How to beat travel sickness in children and adults in the holiday season
Our RSA expert relives the horror and passes on some useful advice for families on the move
Motion sickness is no joke. Just ask my kids. The words came from my 12-year-old son in the back seat of the car: "Dad, I don't feel well".
I ask: "Do you think you'll make it to granny's?"
"No. I think I'm going to be sick."
I tell him I'll pull in as soon as I can find a safe spot and to grab the plastic bag from the holder in the back of the seat in front of him.
The bag is there because being sick on the 50km trip to his granny's happens regularly. His sister suffers from motion sickness too.
On regular trips I have all the possible pull-in spots committed to memory. When we have a new route to travel I plot pull-in spots in case they get sick.
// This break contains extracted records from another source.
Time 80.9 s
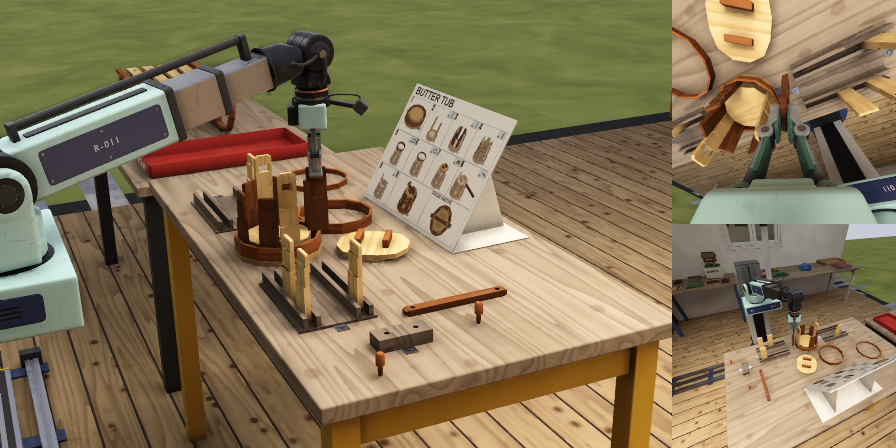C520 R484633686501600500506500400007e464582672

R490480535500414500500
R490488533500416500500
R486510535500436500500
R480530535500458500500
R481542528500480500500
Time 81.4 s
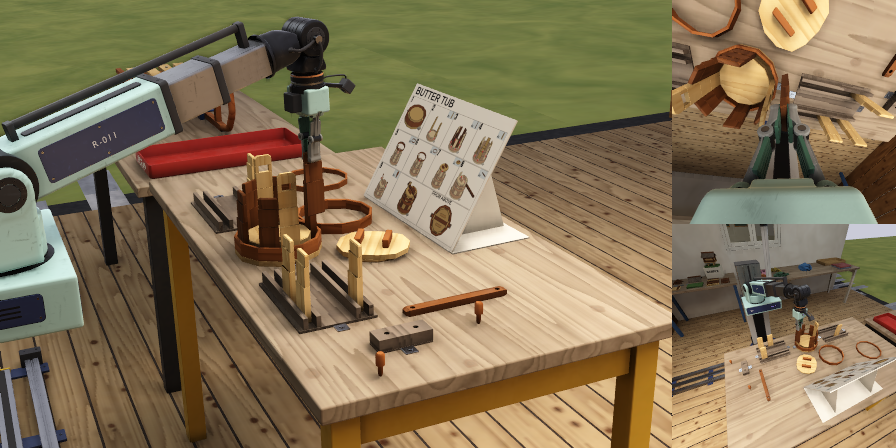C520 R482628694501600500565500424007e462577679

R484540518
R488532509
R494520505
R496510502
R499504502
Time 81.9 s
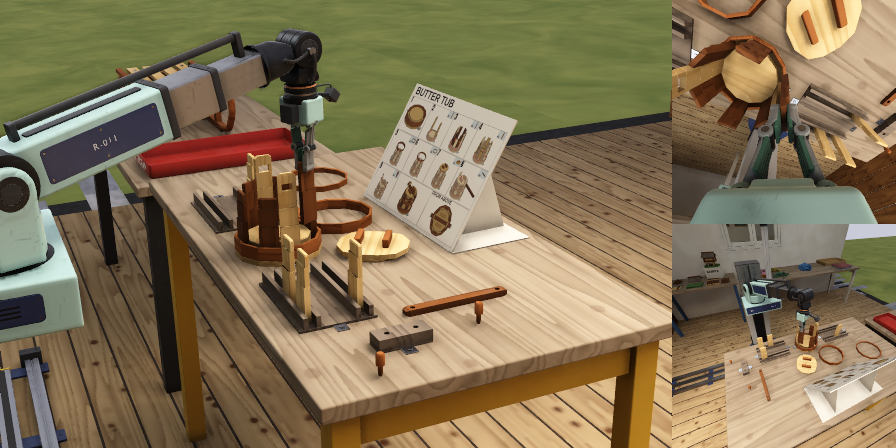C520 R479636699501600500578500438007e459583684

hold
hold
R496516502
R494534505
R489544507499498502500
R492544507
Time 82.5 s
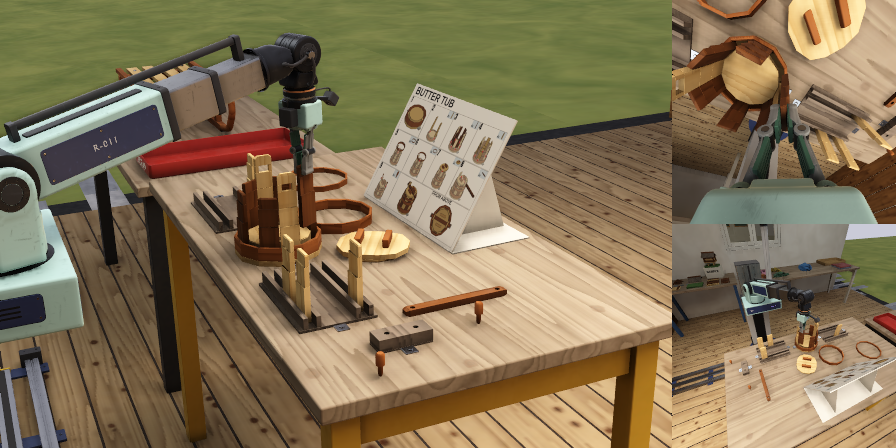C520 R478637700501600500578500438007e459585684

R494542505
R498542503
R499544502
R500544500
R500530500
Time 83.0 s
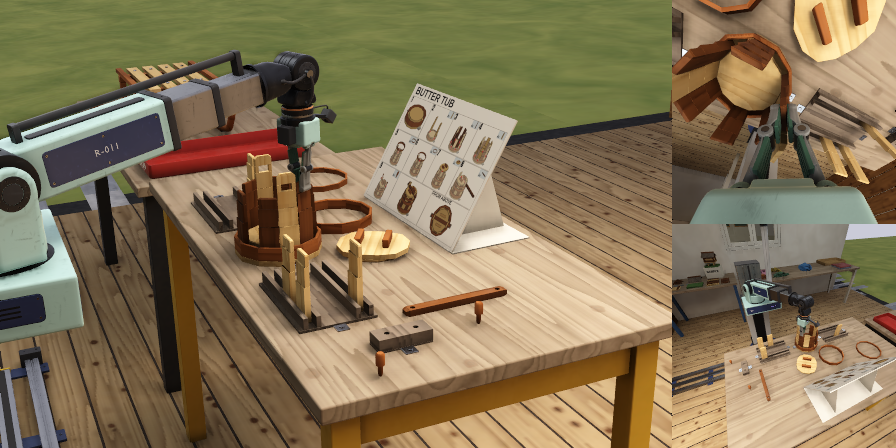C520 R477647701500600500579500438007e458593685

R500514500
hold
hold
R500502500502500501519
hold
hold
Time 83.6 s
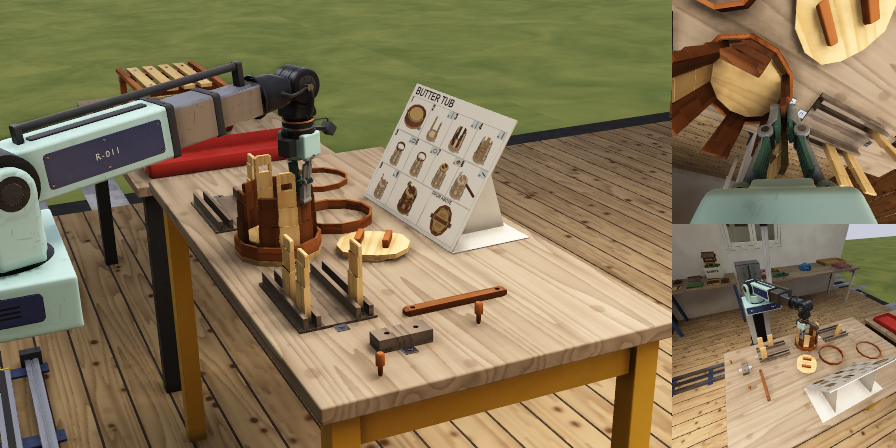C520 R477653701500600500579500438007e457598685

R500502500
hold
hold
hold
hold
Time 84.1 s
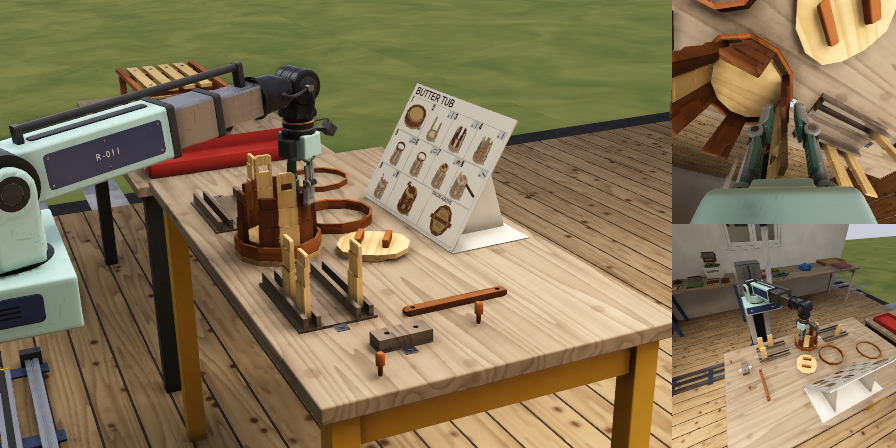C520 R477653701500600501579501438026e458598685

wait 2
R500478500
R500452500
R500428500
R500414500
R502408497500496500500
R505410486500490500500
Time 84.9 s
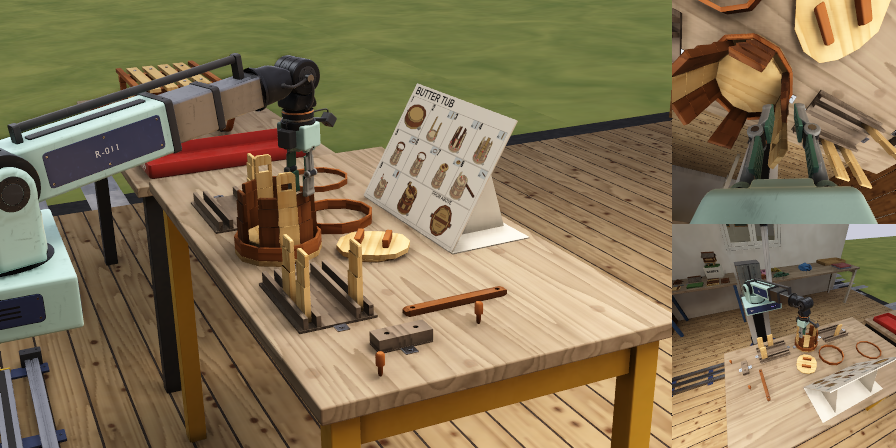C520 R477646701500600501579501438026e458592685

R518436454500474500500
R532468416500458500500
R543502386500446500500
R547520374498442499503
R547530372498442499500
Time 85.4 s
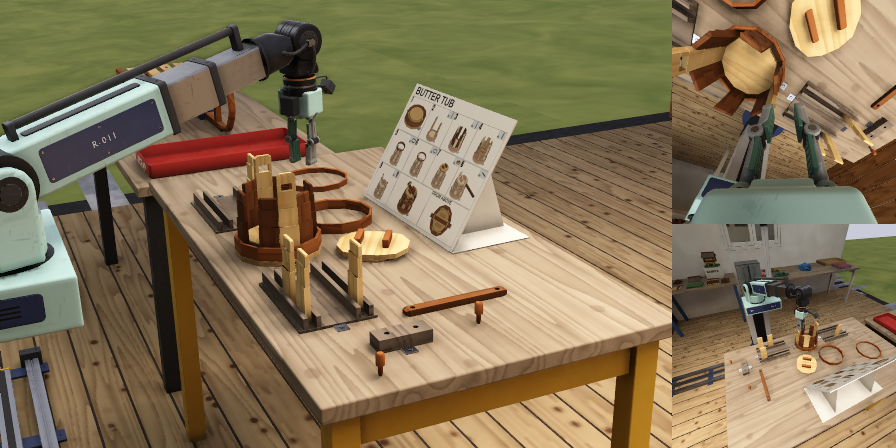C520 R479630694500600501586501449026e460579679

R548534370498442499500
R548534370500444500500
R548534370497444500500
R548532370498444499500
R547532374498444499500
A particularly memorable family moment was driving through the scenic Connor Pass in Kerry a few years ago. It was a beautiful sunny day. I know the views of the Connor Pass from the R560 are breathtaking because more than 80pc of tourists who rated it on TripAdvisor said so. The photographs of the pass online are truly spectacular too. But when I was driving though it on a family holiday my son was throwing up in the back seat.
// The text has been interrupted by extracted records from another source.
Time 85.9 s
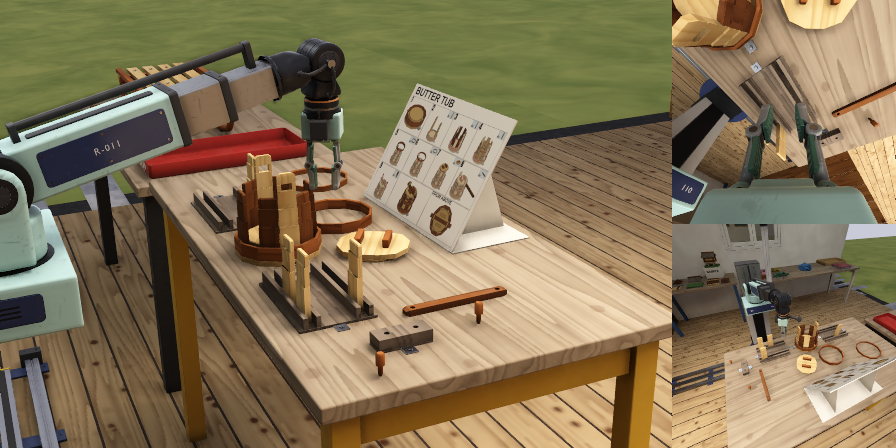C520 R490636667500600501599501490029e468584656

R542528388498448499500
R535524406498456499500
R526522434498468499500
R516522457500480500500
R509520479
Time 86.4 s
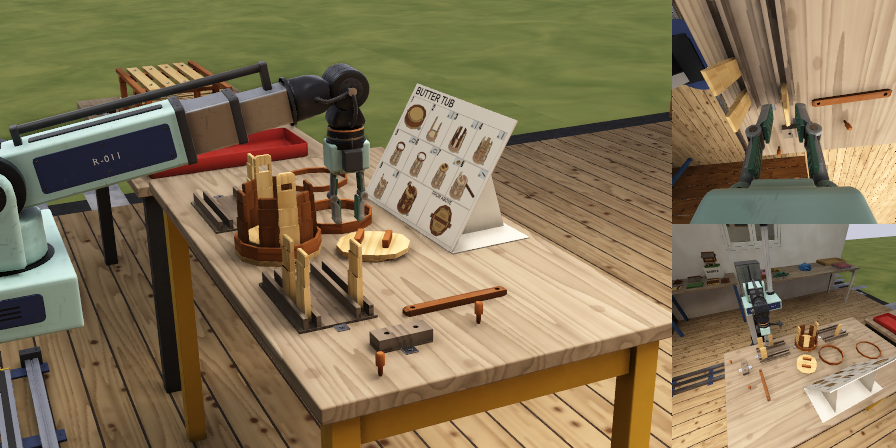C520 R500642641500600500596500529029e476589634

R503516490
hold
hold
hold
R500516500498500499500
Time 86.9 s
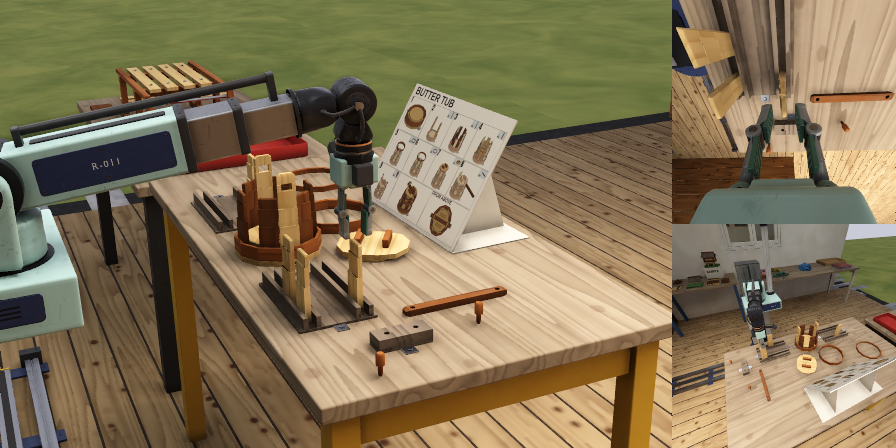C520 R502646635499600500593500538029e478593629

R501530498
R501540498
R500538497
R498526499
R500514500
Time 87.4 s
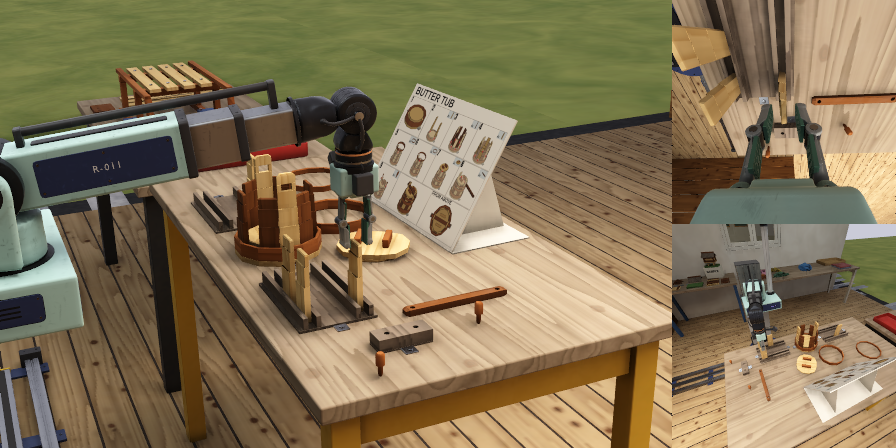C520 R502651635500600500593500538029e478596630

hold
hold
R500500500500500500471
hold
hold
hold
I had to pull over, get out and go for a little walk with him. When he felt better we continued the journey to Dingle with him sitting in the front seat. Thank god Fungi the 'dolafint' (as my son called him at the time) put on a display worthy of the Red Arrows when we went on the Dingle harbour boat trip, because it distracted him enough not to get motion sickness on the boat too.
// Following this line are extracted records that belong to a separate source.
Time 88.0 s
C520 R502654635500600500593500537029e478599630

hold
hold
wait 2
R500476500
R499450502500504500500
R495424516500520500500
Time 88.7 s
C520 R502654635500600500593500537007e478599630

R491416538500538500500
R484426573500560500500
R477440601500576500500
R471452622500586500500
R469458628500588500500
Driving on motorways or dual carriageways is not too bad but it's the secondary or rural roads that are the killers. All those bends really set off the motion sickness. It wasn't off the ground my kids picked it. I remember my own dad having to do the same for me. And motion sickness is no joke. The one and only time I have ever truly wanted to die was on a return leg of a ferry crossing from France. I was so seasick I imagined ways that could get me airlifted off the ship.
So why do people get motion sickness and can it be prevented? Will sitting on a newspaper (as I was told by a relative) help in any way and are medicines a help? Or are they just placebos?
For answers I contacted the National Programme Office for Traffic Medicine, which was set up as a joint initiative between the RSA and the Royal College of Physicians.
Balance is a function of multiple sensory inputs from the five balance organs in each ear, plus information from the muscles, joints and vision.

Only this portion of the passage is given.